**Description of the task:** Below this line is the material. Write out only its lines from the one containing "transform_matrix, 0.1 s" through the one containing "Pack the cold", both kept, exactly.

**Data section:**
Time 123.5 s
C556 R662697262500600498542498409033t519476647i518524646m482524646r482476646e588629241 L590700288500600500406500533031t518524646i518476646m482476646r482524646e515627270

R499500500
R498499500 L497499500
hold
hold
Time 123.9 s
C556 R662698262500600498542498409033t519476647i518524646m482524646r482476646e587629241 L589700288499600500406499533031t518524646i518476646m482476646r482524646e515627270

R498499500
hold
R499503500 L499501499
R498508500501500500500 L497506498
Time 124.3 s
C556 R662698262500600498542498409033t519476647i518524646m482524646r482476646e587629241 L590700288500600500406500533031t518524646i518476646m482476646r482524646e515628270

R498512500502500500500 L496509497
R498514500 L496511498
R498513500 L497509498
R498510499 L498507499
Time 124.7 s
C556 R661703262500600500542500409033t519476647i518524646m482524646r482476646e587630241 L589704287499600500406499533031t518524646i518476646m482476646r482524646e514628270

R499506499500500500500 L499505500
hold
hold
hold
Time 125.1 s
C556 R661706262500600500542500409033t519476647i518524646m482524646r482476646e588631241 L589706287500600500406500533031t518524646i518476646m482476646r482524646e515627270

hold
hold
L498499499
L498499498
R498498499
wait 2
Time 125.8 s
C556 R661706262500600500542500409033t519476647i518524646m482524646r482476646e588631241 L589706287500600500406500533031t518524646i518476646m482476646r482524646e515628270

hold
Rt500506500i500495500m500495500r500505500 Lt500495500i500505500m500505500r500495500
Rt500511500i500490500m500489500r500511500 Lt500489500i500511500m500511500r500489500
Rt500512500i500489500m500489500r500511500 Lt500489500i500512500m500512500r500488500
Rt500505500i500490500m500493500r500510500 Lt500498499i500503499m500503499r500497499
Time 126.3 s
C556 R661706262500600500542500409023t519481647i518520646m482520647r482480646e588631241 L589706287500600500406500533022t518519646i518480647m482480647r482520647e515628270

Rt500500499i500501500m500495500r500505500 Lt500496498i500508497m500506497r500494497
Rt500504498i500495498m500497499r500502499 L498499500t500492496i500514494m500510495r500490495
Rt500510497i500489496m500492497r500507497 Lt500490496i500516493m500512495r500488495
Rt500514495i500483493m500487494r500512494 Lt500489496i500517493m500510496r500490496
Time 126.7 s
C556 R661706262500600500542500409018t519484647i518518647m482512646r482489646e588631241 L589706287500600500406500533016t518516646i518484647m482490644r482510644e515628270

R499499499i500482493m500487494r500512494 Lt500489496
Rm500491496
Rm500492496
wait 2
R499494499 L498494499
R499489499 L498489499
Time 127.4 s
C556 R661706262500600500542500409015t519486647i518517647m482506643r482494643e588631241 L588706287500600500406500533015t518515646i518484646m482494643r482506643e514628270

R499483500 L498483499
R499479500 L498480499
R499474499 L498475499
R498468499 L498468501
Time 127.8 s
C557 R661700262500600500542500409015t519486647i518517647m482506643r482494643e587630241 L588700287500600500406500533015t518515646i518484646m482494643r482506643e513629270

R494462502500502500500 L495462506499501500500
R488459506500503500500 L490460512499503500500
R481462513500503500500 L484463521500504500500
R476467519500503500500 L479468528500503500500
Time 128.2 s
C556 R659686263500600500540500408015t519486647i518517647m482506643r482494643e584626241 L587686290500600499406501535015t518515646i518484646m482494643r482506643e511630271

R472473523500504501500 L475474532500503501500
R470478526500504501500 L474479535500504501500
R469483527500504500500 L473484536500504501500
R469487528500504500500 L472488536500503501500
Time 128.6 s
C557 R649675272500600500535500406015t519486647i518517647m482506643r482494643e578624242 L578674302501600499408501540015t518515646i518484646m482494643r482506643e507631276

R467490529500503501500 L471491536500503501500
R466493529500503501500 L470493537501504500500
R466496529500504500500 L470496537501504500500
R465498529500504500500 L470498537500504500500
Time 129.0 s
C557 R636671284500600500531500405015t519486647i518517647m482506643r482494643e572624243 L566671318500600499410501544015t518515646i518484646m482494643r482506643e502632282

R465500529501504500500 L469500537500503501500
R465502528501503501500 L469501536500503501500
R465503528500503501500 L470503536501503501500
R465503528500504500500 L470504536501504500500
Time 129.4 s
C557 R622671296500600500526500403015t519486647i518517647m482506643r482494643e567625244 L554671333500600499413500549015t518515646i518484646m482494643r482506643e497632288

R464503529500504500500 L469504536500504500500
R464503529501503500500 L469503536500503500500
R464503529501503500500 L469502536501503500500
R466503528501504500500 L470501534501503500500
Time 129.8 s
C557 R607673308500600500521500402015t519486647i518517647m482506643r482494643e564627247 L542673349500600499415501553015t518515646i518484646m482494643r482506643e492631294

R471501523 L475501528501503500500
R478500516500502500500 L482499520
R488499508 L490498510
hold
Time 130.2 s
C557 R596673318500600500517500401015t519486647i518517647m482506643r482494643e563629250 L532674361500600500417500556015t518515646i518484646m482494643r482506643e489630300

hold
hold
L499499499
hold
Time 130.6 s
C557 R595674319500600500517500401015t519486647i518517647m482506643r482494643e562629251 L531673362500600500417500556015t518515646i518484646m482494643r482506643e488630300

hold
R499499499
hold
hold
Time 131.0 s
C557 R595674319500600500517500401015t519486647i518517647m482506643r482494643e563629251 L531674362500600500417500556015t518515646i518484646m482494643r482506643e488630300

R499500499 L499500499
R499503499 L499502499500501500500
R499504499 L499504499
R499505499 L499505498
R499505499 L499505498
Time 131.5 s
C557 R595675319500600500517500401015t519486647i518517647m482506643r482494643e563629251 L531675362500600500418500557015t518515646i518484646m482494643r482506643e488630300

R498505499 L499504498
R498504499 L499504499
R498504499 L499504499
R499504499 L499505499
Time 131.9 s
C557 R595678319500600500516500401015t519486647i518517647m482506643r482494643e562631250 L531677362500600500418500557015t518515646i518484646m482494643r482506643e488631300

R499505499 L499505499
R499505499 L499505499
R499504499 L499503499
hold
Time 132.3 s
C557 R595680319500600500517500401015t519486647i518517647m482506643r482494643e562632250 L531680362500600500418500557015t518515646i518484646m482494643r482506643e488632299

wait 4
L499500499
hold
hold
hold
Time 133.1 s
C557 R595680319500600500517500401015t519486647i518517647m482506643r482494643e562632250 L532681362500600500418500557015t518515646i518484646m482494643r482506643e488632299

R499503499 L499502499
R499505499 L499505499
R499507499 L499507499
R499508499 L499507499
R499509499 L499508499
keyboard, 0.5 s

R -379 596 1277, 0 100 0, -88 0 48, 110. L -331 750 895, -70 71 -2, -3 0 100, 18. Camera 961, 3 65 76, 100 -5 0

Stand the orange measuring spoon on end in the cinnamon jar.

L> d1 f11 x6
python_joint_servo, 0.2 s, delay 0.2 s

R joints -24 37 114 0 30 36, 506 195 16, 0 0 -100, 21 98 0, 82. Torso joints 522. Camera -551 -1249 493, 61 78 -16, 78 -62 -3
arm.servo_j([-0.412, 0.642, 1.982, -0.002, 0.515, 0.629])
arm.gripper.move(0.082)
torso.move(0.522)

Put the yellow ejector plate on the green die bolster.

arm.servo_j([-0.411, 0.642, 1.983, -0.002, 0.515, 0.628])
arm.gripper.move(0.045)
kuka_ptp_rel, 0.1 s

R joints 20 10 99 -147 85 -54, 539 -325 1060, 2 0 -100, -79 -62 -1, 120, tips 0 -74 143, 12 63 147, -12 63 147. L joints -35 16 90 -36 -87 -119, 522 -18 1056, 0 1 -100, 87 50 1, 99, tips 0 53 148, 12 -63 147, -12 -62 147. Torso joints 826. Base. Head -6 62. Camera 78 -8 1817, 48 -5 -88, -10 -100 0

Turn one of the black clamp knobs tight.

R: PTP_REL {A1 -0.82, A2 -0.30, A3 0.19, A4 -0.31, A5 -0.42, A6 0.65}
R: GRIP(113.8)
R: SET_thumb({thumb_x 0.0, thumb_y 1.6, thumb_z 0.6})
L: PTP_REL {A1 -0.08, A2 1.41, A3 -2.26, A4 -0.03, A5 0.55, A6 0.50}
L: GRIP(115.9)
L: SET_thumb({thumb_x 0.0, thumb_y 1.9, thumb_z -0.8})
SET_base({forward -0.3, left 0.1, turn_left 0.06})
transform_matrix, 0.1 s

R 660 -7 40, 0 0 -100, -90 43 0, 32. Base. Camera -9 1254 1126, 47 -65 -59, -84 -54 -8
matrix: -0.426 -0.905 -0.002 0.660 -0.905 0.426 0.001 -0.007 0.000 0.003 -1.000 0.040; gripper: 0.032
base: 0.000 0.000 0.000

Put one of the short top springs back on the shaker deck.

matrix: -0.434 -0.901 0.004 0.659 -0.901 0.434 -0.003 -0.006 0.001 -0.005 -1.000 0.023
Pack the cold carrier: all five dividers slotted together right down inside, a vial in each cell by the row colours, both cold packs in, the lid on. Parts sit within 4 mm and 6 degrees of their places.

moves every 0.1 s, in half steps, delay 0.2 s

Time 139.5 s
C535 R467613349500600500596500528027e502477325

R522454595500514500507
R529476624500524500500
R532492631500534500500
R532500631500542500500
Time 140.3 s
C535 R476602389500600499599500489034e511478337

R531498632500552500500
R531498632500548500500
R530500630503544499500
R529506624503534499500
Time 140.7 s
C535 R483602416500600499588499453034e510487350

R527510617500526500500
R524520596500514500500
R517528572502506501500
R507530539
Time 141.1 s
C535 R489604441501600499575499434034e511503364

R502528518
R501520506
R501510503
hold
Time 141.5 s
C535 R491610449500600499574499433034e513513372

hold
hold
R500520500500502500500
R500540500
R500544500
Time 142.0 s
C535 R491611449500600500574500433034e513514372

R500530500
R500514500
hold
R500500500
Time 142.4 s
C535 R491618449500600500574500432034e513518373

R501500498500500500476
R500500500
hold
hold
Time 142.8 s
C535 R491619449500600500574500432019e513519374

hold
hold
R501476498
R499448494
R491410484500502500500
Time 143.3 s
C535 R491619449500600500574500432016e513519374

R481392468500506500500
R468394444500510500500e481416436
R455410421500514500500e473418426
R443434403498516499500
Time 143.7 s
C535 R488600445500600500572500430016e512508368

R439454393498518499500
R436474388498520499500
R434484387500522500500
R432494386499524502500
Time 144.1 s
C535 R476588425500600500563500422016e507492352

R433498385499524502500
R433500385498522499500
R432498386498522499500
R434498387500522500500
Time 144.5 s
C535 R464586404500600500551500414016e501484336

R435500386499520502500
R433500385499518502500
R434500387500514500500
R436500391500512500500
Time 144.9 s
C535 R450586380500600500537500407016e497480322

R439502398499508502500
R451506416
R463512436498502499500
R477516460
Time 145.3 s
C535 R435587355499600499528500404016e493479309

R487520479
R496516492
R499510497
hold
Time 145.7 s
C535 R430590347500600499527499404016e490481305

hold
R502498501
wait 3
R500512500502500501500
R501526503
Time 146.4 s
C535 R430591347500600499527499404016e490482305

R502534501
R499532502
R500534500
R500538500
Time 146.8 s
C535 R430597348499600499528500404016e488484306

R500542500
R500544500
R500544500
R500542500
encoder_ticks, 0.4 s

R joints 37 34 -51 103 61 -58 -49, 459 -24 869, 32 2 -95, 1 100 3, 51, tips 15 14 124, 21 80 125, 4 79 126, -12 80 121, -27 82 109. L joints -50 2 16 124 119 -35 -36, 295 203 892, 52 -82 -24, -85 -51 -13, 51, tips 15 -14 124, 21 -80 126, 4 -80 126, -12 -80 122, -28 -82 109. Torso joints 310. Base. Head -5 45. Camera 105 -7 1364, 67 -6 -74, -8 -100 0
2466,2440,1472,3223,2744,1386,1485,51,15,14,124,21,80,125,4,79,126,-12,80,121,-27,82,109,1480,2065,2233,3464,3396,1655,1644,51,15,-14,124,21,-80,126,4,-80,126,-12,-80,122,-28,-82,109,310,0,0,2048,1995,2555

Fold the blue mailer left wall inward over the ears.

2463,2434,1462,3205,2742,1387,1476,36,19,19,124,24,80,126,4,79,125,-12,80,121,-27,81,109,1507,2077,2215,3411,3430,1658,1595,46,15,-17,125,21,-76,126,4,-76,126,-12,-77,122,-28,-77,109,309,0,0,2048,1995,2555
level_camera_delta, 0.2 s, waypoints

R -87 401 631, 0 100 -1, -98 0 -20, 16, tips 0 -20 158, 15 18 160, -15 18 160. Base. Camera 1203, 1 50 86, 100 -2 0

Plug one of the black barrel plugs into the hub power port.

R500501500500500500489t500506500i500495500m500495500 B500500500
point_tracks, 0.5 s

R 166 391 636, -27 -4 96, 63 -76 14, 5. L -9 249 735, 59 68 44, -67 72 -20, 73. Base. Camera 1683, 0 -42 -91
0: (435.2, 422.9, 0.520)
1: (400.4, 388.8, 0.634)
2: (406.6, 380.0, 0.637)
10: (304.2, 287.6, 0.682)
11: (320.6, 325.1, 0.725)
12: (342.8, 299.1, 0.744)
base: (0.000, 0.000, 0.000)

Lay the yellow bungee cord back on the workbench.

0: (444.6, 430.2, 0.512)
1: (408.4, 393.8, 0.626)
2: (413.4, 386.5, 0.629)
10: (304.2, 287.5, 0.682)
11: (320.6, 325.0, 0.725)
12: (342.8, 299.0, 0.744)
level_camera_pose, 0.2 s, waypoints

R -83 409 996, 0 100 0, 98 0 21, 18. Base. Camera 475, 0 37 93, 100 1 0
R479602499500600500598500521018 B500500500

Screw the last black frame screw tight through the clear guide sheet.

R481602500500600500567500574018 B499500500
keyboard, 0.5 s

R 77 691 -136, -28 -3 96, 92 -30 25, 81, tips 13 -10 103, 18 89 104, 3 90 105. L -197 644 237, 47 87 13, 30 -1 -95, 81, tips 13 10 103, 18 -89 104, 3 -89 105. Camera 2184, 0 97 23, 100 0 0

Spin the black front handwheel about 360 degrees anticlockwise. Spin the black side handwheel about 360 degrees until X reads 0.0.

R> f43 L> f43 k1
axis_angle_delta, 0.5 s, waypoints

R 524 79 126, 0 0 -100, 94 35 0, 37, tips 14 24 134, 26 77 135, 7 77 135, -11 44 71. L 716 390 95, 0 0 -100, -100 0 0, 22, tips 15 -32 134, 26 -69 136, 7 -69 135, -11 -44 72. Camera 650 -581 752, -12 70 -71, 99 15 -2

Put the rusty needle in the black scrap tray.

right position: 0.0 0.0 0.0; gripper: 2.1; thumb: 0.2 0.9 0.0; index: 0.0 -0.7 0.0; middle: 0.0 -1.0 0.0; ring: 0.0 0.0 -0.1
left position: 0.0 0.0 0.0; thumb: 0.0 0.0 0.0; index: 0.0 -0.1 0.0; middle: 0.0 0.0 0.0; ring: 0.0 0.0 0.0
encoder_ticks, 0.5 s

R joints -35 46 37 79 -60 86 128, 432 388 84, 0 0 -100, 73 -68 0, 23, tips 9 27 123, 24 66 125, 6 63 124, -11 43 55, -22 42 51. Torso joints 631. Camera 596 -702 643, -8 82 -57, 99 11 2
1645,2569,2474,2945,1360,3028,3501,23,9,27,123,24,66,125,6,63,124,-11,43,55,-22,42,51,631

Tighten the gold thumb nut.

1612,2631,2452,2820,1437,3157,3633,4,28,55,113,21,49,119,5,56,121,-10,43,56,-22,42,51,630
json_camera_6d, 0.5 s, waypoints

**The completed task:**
transform_matrix, 0.1 s

R 660 -7 40, 0 0 -100, -90 43 0, 32. Base. Camera -9 1254 1126, 47 -65 -59, -84 -54 -8
matrix: -0.426 -0.905 -0.002 0.660 -0.905 0.426 0.001 -0.007 0.000 0.003 -1.000 0.040; gripper: 0.032
base: 0.000 0.000 0.000

Put one of the short top springs back on the shaker deck.

matrix: -0.434 -0.901 0.004 0.659 -0.901 0.434 -0.003 -0.006 0.001 -0.005 -1.000 0.023
Pack the cold carrier: all five dividers slotted together right down inside, a vial in each cell by the row colours, both cold packs in, the lid on. Parts sit within 4 mm and 6 degrees of their places.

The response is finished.